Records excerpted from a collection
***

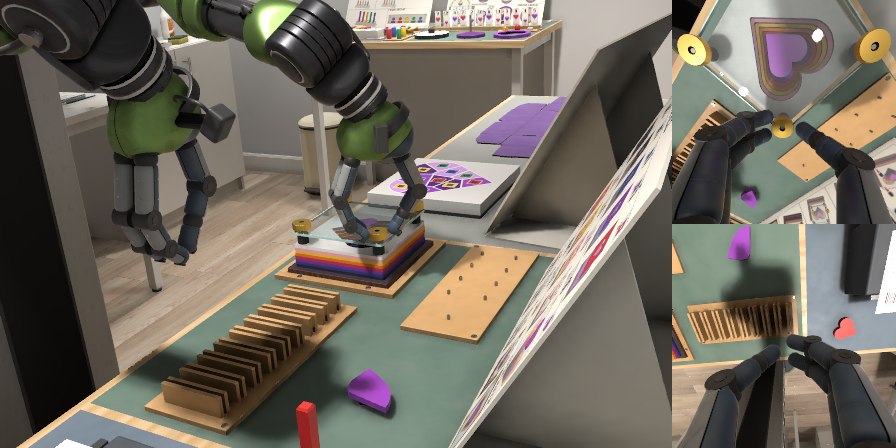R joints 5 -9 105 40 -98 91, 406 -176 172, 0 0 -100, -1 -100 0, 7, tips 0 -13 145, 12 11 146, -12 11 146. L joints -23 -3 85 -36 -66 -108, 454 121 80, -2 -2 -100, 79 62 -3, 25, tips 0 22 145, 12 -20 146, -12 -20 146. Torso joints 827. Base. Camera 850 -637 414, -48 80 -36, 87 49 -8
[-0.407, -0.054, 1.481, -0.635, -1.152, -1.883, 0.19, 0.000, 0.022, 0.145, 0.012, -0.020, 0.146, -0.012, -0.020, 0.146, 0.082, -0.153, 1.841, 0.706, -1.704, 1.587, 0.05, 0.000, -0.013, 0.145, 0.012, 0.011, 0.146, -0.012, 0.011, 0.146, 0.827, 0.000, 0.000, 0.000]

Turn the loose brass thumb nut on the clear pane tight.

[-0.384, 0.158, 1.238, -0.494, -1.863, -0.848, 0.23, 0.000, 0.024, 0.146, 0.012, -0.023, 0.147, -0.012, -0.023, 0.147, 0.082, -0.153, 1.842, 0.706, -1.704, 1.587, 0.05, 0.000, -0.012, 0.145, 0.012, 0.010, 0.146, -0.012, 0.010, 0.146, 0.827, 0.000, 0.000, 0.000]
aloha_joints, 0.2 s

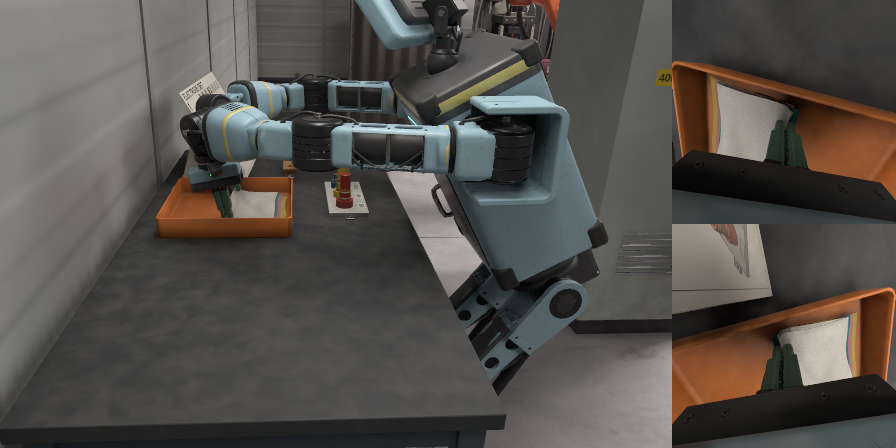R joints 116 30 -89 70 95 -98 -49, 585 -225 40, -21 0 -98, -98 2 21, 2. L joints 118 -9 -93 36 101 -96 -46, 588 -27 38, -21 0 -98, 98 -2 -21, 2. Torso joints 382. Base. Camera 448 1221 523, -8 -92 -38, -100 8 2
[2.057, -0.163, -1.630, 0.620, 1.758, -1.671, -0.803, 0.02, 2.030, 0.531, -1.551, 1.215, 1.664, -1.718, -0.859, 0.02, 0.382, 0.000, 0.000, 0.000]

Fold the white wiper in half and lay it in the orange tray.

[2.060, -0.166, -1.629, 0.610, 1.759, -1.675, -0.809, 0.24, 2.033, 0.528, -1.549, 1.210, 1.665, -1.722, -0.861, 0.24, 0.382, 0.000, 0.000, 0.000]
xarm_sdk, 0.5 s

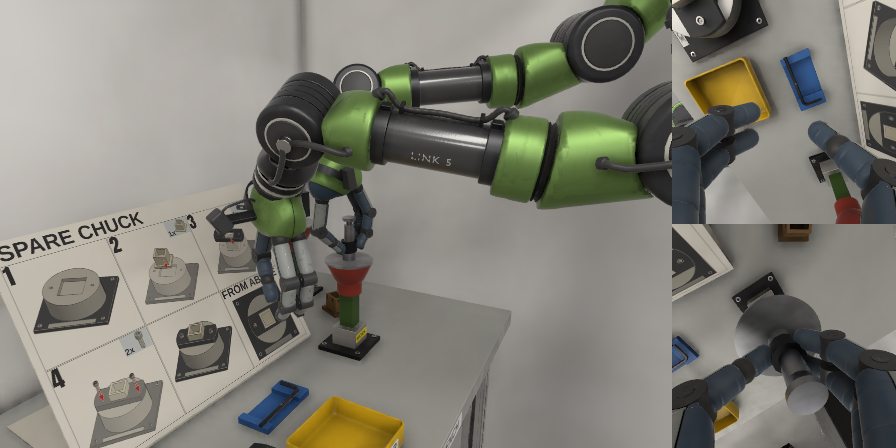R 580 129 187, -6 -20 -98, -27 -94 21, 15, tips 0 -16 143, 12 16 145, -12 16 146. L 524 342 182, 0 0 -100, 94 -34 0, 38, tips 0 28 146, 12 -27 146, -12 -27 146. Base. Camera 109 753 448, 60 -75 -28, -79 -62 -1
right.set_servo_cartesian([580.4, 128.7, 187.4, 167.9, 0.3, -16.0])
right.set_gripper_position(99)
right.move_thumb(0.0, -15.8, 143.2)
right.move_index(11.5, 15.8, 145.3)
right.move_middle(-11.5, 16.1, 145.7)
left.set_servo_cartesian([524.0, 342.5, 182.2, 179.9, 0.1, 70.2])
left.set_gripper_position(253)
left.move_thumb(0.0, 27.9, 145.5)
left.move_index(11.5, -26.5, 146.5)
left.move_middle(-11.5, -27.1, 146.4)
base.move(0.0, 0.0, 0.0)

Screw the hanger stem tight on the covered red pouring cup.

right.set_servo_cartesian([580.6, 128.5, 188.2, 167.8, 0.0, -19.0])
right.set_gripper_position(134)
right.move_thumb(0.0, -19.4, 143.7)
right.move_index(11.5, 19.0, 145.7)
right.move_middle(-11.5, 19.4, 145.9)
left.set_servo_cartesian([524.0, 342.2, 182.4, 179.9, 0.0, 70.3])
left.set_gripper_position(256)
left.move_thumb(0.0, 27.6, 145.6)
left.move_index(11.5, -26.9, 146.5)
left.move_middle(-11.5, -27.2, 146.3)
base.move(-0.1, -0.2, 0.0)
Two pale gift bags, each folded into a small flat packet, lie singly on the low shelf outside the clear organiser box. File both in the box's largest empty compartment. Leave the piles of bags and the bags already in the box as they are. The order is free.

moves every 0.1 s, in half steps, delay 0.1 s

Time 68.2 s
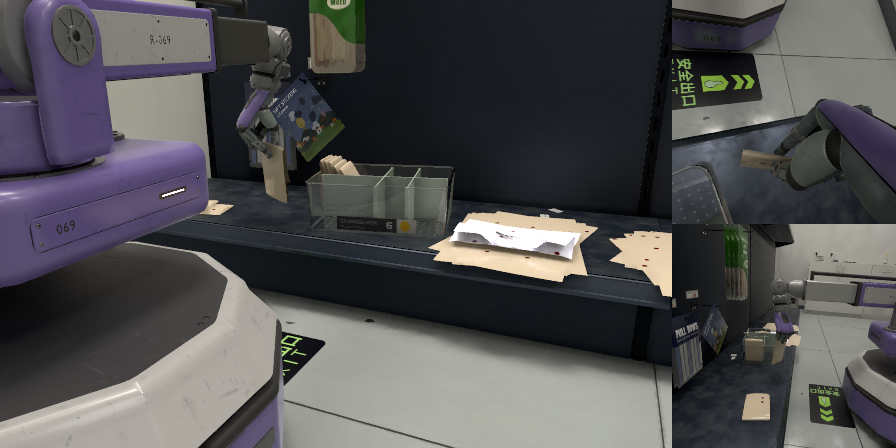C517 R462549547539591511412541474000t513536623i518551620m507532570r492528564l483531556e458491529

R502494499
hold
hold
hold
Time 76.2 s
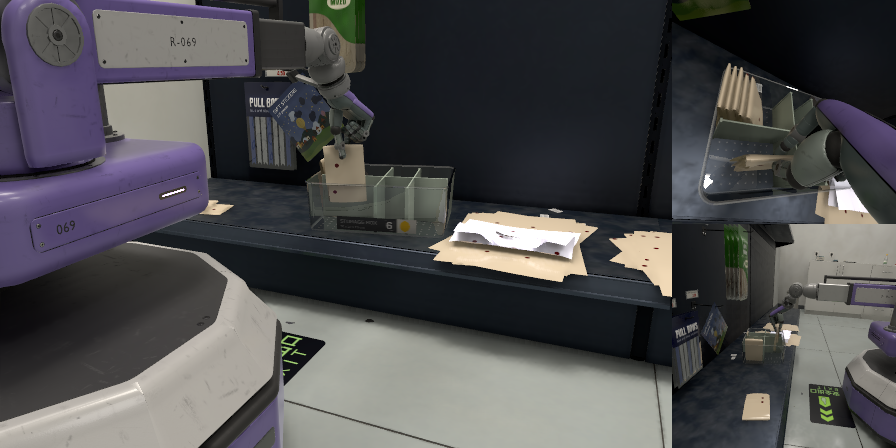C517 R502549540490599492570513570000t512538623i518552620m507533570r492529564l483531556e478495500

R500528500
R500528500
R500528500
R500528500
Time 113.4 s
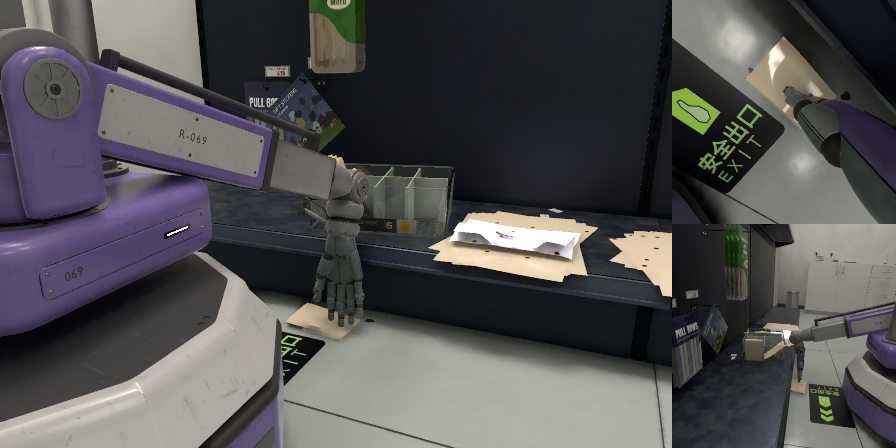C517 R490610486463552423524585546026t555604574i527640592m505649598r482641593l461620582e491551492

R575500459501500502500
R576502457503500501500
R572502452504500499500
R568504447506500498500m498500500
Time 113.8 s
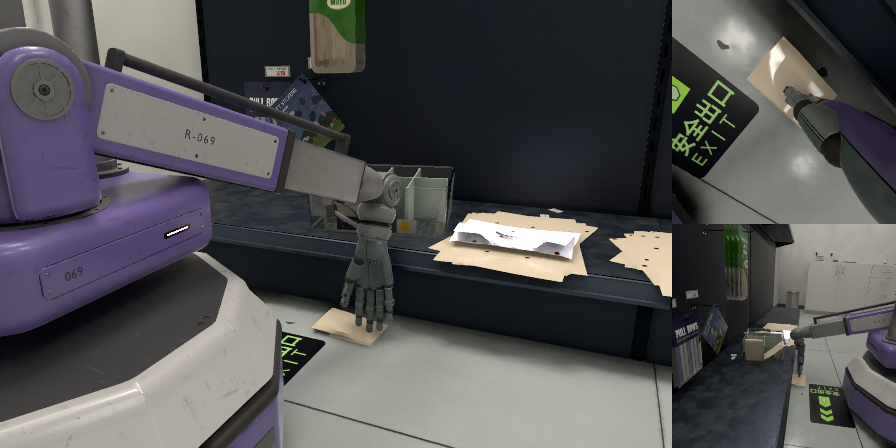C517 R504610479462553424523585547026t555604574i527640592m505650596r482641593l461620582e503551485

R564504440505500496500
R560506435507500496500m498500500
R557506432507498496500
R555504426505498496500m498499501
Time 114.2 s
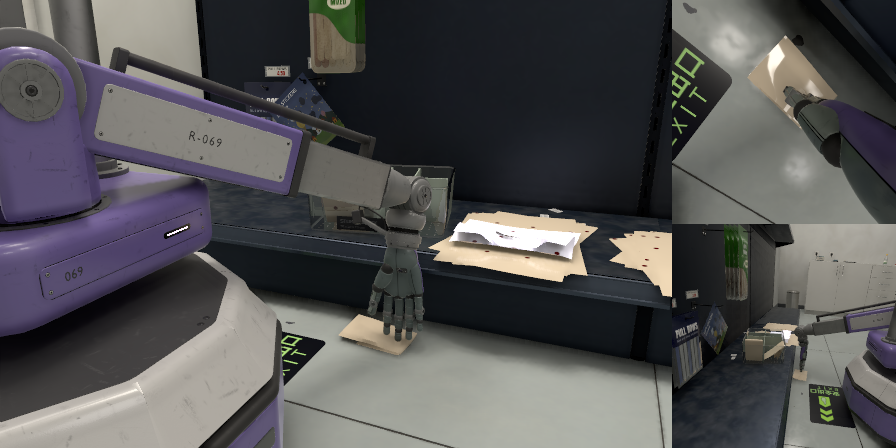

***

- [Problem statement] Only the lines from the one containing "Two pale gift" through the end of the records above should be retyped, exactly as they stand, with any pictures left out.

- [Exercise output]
Two pale gift bags, each folded into a small flat packet, lie singly on the low shelf outside the clear organiser box. File both in the box's largest empty compartment. Leave the piles of bags and the bags already in the box as they are. The order is free.

moves every 0.1 s, in half steps, delay 0.1 s

Time 68.2 s
C517 R462549547539591511412541474000t513536623i518551620m507532570r492528564l483531556e458491529

R502494499
hold
hold
hold
Time 76.2 s
C517 R502549540490599492570513570000t512538623i518552620m507533570r492529564l483531556e478495500

R500528500
R500528500
R500528500
R500528500
Time 113.4 s
C517 R490610486463552423524585546026t555604574i527640592m505649598r482641593l461620582e491551492

R575500459501500502500
R576502457503500501500
R572502452504500499500
R568504447506500498500m498500500
Time 113.8 s
C517 R504610479462553424523585547026t555604574i527640592m505650596r482641593l461620582e503551485

R564504440505500496500
R560506435507500496500m498500500
R557506432507498496500
R555504426505498496500m498499501
Time 114.2 s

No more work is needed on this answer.